Cecily Lefort

Cecily Lefort

Cecily Lefort
Nickname(s) Agent Jockey, Alice
Born (1900-04-30)30 April 1900
London, England, United Kingdom
Died February 1945 (aged 44)
Ravensbrück concentration camp, Germany
Allegiance United Kingdom, France
Service/branch Special Operations Executive,
Women's Auxiliary Air Force
Years of service 1941-1942 (WAAF)/1942-1945 (SOE)
Unit Jockey
Awards Croix de Guerre, Mentioned in Dispatches

Cecily Lefort (30 April 1900 February 1945) was a British SOE agent during the Second World War.

Early life

Born as Cecily Margot MacKenzie in London of Scottish ancestry, she lived on the coast of Brittany in France from the age of 24 with her French husband, Dr. Alex Lefort.

Espionage service

Lefort and her husband fled to England after Germany invaded France. Before leaving, the couple arranged for their home in Brittany be made available to the French resistance. It was used by the maquis in its escape line for downed British airmen and others needing to get out of occupied France.

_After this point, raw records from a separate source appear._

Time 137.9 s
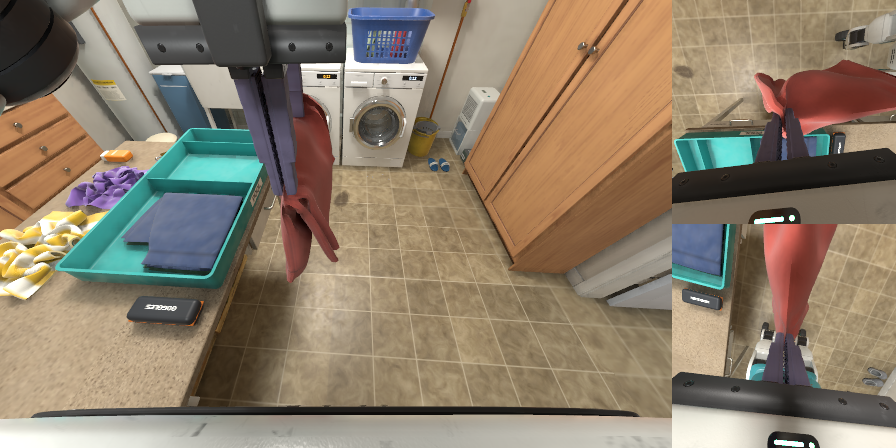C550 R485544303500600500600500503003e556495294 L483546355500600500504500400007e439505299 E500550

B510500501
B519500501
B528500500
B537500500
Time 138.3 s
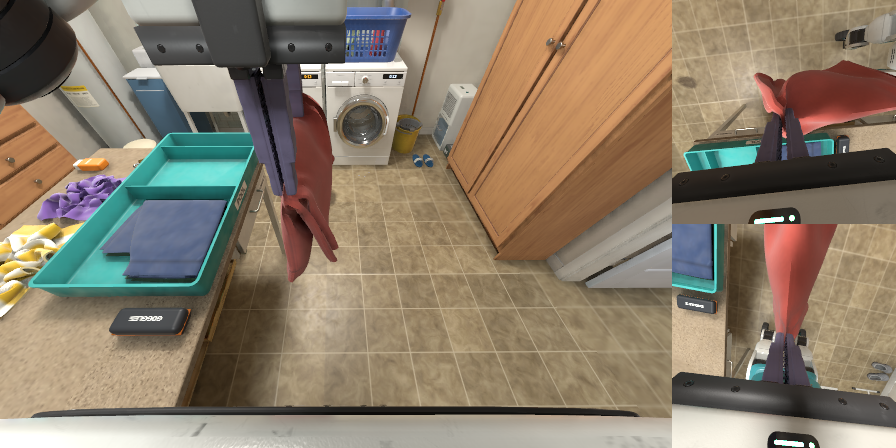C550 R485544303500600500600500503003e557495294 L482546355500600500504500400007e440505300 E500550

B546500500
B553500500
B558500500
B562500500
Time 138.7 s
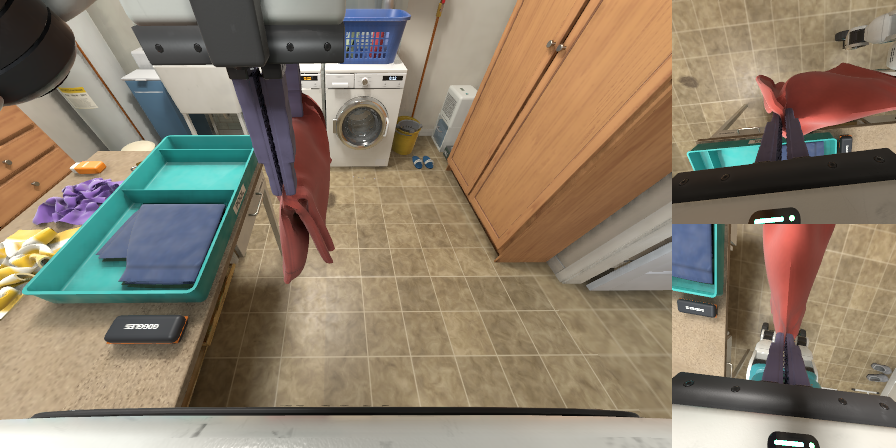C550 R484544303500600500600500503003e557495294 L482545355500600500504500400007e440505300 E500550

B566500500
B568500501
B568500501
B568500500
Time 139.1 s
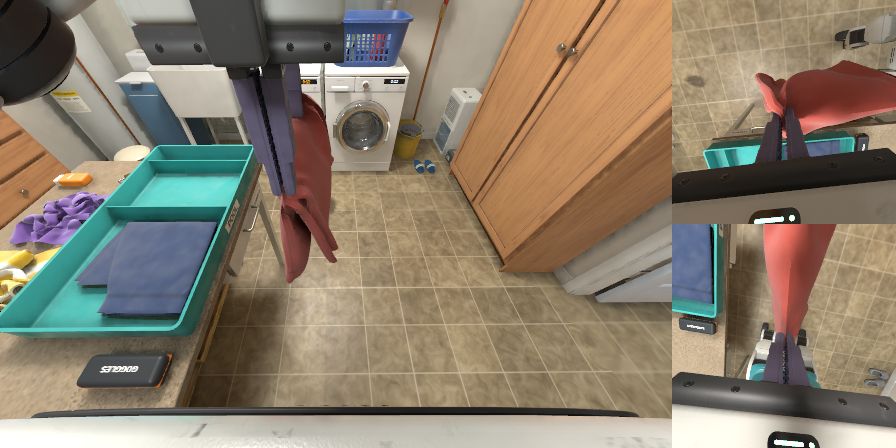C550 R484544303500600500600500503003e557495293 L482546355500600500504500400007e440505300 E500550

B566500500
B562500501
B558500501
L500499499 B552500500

In 1941, Lefort joined the British Women's Auxiliary Air Force. The following year, being fluent in the French language, she volunteered to serve with the F Section (France) of the Special Operations Executive based in London. After passing her selection board for field work, Lefort was trained as an espionage agent.

France

On the night of 16 June 1943, with fellow SOE agents Diana Rowden and Noor Inayat Khan, she was flown to Le Mans where they were met by Henri Dericourt. She was sent to southeastern France where she worked as a courier for the "Jockey network" run by Francis Cammaerts.

Arrest, imprisonment & death

Lefort was arrested by the Gestapo while meeting a contact in Montélimar in Drôme on 15 September 1943. She was sent north to the Fresnes prison in Paris where she was subjected to brutal interrogation and torture. A few months later in early 1944, she was shipped to Ravensbrück about 50 miles from Berlin. The Nazi concentration camp held approximately 30,000 women and children. With the defeat of the Third Reich becoming more and more imminent, the camp had become a frantic killing centre.[1] Lefort - along with other prisoners - was made to do hard labour for hours such as paving streets by pulling a huge iron roller. By the end of 1944, she was suffering from extreme malnutrition, diarrhoea and exhaustion.

In early 1945, she volunteered to be transferred to a new camp which SS-Obersturmführer Johann Schwarzhuber - the recently arrived deputy commandant of Ravensbrück - said was for sick prisoners. The new camp had been established at Uckermark on the site of a former youth camp for delinquent girls. However Schwarzhuber, who had formerly been responsible for gassings at the women's camp at Auschwitz-Birkenau, had built the camp as an extermination centre. Sometime in February 1945 Cicely Lefort died in the gas chamber .[2]

Aftermath

Three other female members of the SOE were executed by firing squad at Ravensbrück in February 1945, they were: Denise Bloch, Lilian Rolfe, and Violette Szabo.

Cicely Lefort was among 12 female British SOE F-Section agents who were executed at concentration camps. The War Office describes their deaths as Killed in Action.

Schwartzhuber was convicted by the British at the Hamburg Ravensbrück trials. He was hanged by Albert Pierrepoint in Hameln prison on 3 May 1947.

Honours

Cecily Lefort was Mentioned in Dispatches for her service to the British and honored by the government of France with a posthumous Croix de Guerre. She is recorded on the Runnymede Memorial in Surrey, England; and, as one of the SOE agents who died for the liberation of France, she is listed on the "Roll of Honor" on the Valençay SOE Memorial in Valençay, in the Indre departément of France.

1939–1945 Star France and Germany Star War Medal with Mentioned in Dispatches Croix de Guerre (France)

References

    • Germaine Tillion, Ravensbrück, Garden City, Anchor Press, 1975. ISBN 978-0-385-00927-0
  1. Helm, Sarah, ' If This Is A Woman. Inside Ravensbrück: Hitler's Concentration Camp for Women' (Little, Brown; London, 2015, pp.489, 496, 498, 507).